Hiking nude: discovering Ngatuhoa naturally


A few years ago, I discovered Ngatuhoa Naturally and I wish I had done so many years ago. This is totally different from one of my favorite places, the beach, but that has now moved to second place.

Ngatuhoa Naturally is a once-a-year get together of a group of independent naturists. During the days that there are no hikes arranged, I like to go exploring off the beaten track.

Hiking in the nude means that your preparations suddenly become a lot simpler. Put on your socks and hiking boots, put some food and plenty of drinks in your backpack together with the necessary emergency supplies and off you go.

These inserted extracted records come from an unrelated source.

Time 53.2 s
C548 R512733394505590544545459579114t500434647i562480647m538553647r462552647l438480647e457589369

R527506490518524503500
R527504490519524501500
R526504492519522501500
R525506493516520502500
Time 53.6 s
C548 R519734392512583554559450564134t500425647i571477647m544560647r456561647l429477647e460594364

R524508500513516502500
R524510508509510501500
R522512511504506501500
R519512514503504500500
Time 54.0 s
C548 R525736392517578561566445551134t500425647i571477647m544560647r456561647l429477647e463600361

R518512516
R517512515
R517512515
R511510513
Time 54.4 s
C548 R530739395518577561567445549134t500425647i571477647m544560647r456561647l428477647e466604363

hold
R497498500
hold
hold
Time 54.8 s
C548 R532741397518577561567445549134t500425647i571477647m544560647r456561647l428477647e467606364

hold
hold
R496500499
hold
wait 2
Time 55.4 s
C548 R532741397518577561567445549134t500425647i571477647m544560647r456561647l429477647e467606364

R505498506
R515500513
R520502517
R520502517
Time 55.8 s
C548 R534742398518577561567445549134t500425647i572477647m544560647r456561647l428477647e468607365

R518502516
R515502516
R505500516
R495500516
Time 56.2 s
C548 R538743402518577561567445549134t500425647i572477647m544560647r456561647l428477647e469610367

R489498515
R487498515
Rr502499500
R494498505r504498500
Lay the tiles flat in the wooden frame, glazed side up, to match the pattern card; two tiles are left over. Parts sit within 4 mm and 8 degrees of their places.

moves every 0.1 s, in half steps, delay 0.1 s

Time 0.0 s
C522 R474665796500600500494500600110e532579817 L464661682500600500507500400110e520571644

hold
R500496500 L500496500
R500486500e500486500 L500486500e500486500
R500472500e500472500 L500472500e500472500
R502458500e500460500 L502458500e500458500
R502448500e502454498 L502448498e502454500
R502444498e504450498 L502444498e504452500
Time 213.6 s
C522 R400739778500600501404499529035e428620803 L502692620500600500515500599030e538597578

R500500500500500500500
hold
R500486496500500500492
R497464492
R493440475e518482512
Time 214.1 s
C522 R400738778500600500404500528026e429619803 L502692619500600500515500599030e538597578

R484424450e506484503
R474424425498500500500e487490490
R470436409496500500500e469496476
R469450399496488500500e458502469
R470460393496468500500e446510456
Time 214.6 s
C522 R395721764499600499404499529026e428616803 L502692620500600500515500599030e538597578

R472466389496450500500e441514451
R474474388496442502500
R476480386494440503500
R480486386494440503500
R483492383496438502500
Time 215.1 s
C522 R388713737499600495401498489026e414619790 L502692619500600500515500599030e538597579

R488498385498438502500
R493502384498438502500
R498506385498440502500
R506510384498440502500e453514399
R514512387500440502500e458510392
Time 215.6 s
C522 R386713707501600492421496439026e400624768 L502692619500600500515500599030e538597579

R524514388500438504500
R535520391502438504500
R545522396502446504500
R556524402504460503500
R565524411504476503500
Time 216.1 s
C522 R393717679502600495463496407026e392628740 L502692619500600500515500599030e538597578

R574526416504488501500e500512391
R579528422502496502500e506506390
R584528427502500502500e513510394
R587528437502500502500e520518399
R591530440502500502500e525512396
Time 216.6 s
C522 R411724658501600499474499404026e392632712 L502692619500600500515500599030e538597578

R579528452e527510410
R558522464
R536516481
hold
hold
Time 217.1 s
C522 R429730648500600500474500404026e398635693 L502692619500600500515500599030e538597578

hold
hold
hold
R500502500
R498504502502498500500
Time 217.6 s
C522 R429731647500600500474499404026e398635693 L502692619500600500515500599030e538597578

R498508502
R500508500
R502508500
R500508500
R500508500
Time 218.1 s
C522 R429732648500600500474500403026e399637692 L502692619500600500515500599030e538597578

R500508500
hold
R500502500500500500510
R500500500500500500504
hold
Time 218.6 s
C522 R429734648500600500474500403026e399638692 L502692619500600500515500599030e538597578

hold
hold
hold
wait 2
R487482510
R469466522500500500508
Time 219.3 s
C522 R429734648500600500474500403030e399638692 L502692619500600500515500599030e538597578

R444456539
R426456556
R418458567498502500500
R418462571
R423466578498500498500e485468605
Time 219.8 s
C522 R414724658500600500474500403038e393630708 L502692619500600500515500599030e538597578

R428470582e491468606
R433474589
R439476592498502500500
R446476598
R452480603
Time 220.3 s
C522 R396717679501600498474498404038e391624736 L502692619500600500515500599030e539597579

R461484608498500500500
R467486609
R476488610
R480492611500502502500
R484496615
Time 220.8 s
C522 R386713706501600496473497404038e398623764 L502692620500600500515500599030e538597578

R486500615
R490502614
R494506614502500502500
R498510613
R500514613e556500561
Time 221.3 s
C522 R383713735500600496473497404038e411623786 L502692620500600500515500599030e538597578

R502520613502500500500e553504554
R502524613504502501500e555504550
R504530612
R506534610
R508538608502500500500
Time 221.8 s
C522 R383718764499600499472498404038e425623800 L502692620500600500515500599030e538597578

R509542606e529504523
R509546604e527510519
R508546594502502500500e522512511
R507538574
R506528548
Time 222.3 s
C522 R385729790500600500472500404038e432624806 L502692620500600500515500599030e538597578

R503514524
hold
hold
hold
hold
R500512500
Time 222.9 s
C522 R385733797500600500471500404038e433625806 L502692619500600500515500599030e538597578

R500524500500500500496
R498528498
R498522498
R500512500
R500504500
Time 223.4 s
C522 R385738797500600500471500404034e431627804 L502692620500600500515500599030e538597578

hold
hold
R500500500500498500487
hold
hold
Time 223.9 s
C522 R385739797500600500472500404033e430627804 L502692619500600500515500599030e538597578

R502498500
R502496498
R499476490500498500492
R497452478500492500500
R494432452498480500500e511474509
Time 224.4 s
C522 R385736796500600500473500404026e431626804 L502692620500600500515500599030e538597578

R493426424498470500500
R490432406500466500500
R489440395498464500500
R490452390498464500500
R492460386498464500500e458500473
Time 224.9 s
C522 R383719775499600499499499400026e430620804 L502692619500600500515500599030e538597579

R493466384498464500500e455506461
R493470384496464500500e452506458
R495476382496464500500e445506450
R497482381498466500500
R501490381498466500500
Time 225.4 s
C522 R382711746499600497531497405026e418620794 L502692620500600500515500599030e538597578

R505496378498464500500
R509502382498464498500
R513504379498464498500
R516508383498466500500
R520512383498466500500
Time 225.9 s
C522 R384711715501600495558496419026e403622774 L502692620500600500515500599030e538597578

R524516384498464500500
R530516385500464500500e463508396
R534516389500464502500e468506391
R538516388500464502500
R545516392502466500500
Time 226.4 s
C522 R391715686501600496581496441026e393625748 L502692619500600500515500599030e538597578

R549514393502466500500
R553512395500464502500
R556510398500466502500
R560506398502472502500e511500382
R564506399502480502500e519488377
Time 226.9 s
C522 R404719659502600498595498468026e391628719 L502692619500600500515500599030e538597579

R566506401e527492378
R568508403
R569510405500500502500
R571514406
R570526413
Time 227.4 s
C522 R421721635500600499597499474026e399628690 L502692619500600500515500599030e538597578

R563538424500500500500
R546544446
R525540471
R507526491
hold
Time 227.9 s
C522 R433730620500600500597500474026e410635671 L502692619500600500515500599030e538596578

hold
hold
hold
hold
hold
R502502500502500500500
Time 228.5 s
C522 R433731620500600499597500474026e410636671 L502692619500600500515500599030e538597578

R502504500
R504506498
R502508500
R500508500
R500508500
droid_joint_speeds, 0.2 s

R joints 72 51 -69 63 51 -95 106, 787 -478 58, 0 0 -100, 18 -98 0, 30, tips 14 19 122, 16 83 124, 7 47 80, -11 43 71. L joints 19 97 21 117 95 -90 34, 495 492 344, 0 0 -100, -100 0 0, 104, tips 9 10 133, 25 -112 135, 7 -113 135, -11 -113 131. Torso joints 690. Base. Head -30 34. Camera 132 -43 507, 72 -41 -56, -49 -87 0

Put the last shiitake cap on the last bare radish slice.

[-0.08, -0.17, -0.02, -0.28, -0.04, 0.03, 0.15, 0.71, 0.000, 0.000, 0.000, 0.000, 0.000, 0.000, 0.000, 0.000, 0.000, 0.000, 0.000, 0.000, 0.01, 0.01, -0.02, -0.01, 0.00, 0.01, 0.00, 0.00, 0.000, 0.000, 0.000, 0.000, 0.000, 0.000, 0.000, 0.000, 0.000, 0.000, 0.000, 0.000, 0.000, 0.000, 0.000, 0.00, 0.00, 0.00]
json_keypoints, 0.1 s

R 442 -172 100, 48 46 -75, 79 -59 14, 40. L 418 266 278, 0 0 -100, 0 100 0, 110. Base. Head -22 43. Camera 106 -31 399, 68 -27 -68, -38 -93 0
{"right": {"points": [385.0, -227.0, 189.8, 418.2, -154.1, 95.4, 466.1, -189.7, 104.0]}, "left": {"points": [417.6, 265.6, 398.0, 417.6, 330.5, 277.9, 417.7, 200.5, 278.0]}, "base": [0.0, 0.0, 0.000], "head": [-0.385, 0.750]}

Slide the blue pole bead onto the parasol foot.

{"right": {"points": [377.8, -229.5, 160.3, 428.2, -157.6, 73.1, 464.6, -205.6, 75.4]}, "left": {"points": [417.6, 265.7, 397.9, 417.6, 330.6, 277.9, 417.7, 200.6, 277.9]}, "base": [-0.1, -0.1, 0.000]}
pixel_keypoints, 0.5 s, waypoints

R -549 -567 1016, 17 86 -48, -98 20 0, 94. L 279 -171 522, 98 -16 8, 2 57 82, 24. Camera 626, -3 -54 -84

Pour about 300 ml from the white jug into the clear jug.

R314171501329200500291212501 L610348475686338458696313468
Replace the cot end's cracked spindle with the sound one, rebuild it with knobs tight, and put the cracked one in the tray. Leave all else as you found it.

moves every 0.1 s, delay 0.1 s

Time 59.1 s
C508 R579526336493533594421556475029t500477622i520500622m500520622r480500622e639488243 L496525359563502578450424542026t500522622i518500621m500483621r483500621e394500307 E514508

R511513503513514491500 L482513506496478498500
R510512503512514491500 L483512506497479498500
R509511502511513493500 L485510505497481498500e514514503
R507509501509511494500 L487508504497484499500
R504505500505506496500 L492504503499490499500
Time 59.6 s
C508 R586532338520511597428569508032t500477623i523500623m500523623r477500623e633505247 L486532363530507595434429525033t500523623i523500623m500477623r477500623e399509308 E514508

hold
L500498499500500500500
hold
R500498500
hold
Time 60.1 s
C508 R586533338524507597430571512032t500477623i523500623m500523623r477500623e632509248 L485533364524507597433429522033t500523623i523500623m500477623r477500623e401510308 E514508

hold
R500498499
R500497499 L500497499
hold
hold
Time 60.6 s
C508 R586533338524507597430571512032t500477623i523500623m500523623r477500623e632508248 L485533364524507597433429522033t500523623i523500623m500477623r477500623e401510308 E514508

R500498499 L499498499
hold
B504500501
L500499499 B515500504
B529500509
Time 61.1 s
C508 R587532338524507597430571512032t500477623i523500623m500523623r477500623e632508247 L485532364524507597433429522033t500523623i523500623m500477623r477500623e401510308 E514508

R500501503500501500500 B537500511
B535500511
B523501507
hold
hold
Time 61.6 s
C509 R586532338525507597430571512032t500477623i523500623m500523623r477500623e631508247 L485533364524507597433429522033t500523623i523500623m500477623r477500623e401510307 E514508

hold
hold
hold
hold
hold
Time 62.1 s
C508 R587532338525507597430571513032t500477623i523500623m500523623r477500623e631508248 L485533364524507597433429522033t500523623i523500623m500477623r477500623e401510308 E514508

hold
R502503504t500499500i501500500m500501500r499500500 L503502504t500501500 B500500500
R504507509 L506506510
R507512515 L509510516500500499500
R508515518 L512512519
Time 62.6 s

One of my adventures this year was a continuation of previous explorations of the Ngatuhoa Stream.

At this time of the year (late January) there is often not a large flow and it is quite easy to go bolder hopping, often moving from one side of the stream to the other to find the easiest path. Sometimes it requires wading and while the water is quite cold, it is very refreshing. Sometimes there are nice rock pools that provide a welcome cool down.

In the Ngatuhoa Stream there are at least four canyons that can only be crossed by swimming. Two are relatively easy, but the other two need further exploring as they appear to include rapids or waterfalls. I have scaled these by going over the top, which requires bush-bashing and steep climbs up and down hill. During one of those, I got stopped in my tracks by a sharp pain on my forehead.

A bush lawyer managed to hook into my skin and they don't let go easily. After carefully removing it, I traced it back and found that it was a shoot from a large vine that climbed all the way up to the canopy of the trees. At ground level, it was as thick as my arm. For obvious reasons, I have a huge respect for the bush lawyer.

Building on my experience from the previous years, I managed to reach the junction of the Ngatuhoa Stream with the Opuiaki River in about 4 hrs and this gave me a huge sense of achievement.

After making a number of pictures at the junction, I followed the Opuiaki River upstream to see if it was possible to get back along there to the intake dam for the hydro power scheme, from where a road leads back to Ngatuhoa Lodge. The first part was quite easy, but then it turned into an area with rapids, waterfalls and steep canyons. B

Beautiful, but progress was slow. After scaling some of the canyons and rapids, I had passed the point of no-return and pushed ahead.

Close to the time set for a search party to start looking for me, I reached the dam and sent a text to tell them I was OK, assuming they would need to find a place to get reception when sounding the alarm bells.